Я спрашиваю во сне: «Почему их надо жалеть? Разве они что-то чувствуют?» — «А как же, — отвечает мама, — совсем так же, как мы с тобой…»
— Мне мама снилась, — сказала я деду.
— Сон в руку, она вчера письмо прислала, — сказал дед, — как чувствовала, спрашивает, как ты, не болеешь ли…
— Я ей ничего писать не буду, и вы тоже не пишите…
— Мы напишем тогда, когда ты поправишься, — заверил меня дед.
Взял со столика полотенце, смочил в кружке с водой, мазнул им мои губы.
— А теперь попробуй поспи, — сказал.
Положил ладонь на мою голову, и мне стало вдруг до того спокойно на сердце! Спокойно и легко, совсем как бывало, когда я была совершенно здорова…
И тут я вспомнила, вспомнила все то, о чем почему-то забыла, хотя и ненадолго.
— Дед, — сказала я, — а операция?

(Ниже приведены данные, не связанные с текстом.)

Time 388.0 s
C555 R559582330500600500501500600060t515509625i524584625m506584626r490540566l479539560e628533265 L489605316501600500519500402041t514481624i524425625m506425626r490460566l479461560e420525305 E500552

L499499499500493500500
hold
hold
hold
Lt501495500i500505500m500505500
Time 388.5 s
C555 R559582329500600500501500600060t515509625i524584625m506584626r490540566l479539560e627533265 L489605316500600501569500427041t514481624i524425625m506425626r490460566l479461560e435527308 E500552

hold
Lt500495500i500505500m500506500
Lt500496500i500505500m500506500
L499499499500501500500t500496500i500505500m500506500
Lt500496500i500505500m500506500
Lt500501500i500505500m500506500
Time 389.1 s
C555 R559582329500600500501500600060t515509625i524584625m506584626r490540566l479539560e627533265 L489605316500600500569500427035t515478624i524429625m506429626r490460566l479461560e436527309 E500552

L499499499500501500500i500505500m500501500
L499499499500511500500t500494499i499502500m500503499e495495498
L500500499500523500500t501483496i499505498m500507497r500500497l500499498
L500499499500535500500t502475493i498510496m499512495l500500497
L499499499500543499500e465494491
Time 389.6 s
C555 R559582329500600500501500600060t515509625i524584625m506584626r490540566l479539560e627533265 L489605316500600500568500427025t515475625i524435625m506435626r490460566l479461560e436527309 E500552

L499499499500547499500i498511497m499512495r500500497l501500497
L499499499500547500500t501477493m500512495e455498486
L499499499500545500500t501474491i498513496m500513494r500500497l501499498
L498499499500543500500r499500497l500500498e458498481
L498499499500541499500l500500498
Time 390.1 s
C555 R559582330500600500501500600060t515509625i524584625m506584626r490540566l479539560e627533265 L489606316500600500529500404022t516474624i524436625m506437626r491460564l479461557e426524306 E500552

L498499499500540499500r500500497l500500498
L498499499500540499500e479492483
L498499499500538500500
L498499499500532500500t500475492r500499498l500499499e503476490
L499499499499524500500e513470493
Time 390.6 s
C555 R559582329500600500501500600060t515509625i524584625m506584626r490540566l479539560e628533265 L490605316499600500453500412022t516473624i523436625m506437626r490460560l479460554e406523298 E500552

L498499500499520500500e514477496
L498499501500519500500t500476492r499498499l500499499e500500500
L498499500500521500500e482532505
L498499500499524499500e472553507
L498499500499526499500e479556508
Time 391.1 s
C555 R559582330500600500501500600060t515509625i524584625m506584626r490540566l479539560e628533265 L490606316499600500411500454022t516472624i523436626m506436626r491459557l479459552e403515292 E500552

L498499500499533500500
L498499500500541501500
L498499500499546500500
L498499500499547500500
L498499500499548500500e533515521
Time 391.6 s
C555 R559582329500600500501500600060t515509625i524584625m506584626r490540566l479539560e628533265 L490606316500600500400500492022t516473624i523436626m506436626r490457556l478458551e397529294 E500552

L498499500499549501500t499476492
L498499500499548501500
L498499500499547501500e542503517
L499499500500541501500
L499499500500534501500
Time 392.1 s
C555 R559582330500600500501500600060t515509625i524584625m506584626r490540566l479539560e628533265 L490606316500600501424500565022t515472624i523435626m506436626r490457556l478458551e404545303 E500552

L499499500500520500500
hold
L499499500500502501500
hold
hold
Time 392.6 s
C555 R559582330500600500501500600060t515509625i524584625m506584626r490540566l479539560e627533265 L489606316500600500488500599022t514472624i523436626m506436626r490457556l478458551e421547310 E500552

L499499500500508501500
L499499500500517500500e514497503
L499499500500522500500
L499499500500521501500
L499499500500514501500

Когда меня будут резать?
— Уже, — сказал дед, натянув на меня одеяло повыше, поправил подушку, — все уже позади, Маша…
Я закрыла глаза, но сразу же открыла их снова.
— Что, — спросил он, — никак не можешь поверить?
— Чересчур хорошо, чтобы было правдой, — ответила я.
Он хотел было что-то сказать мне, но в эту минуту в палату вошла сестра Ляля.
— Алексей Алексеевич, — сказала тихо, — идите домой, отдыхайте, я подежурю возле Маши…
— Нет, — так же тихо ответил дед. — Иди, Ляля, отдыхай сколько захочешь, я останусь здесь.